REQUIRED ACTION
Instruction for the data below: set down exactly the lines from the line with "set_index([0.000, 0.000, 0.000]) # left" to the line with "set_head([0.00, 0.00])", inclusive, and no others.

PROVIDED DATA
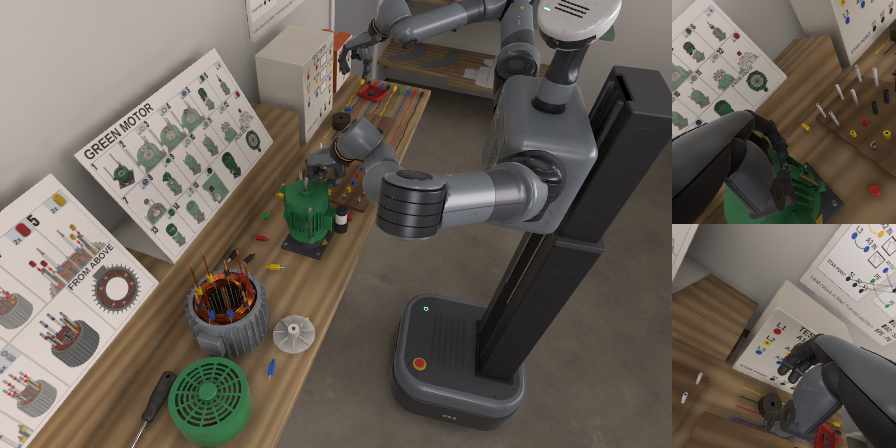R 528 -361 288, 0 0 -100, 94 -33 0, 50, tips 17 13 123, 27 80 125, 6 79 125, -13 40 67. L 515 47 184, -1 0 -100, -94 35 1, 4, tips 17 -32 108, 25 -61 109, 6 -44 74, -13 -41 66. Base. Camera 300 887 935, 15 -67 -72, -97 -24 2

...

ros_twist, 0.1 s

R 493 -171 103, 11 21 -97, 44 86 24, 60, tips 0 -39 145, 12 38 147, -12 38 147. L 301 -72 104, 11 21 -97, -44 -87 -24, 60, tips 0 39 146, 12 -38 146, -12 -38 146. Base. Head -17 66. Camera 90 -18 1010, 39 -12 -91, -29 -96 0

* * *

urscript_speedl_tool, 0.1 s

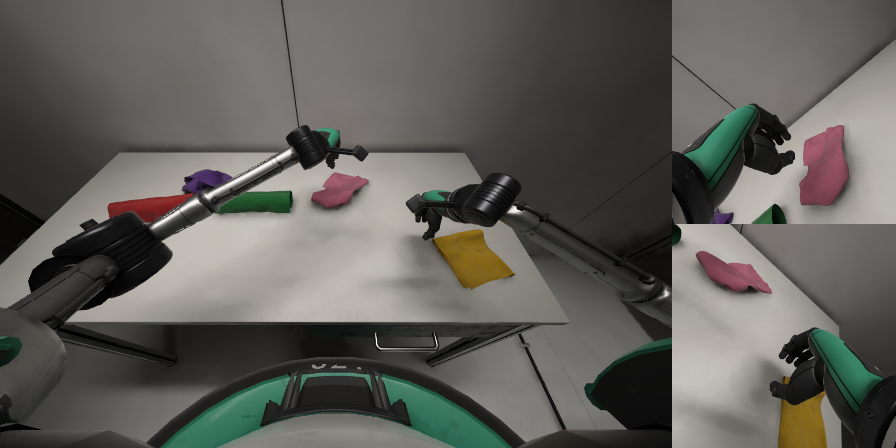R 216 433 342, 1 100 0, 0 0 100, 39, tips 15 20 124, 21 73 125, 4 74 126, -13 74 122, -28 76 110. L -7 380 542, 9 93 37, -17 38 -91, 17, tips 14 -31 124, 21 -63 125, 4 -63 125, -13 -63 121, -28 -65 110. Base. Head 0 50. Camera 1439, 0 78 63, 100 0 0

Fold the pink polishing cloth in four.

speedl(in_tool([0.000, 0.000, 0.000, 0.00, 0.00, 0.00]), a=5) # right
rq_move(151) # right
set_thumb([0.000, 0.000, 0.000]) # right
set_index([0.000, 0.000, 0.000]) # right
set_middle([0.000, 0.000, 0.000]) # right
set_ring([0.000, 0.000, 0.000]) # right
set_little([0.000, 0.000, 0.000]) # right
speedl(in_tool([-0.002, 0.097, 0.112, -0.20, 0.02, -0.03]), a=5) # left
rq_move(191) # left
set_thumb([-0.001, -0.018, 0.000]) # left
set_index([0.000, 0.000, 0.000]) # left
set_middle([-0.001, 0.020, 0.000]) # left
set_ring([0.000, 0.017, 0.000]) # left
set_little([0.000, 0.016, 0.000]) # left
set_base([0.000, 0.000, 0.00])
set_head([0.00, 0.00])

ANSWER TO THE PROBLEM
set_index([0.000, 0.000, 0.000]) # left
set_middle([-0.001, 0.020, 0.000]) # left
set_ring([0.000, 0.017, 0.000]) # left
set_little([0.000, 0.016, 0.000]) # left
set_base([0.000, 0.000, 0.00])
set_head([0.00, 0.00])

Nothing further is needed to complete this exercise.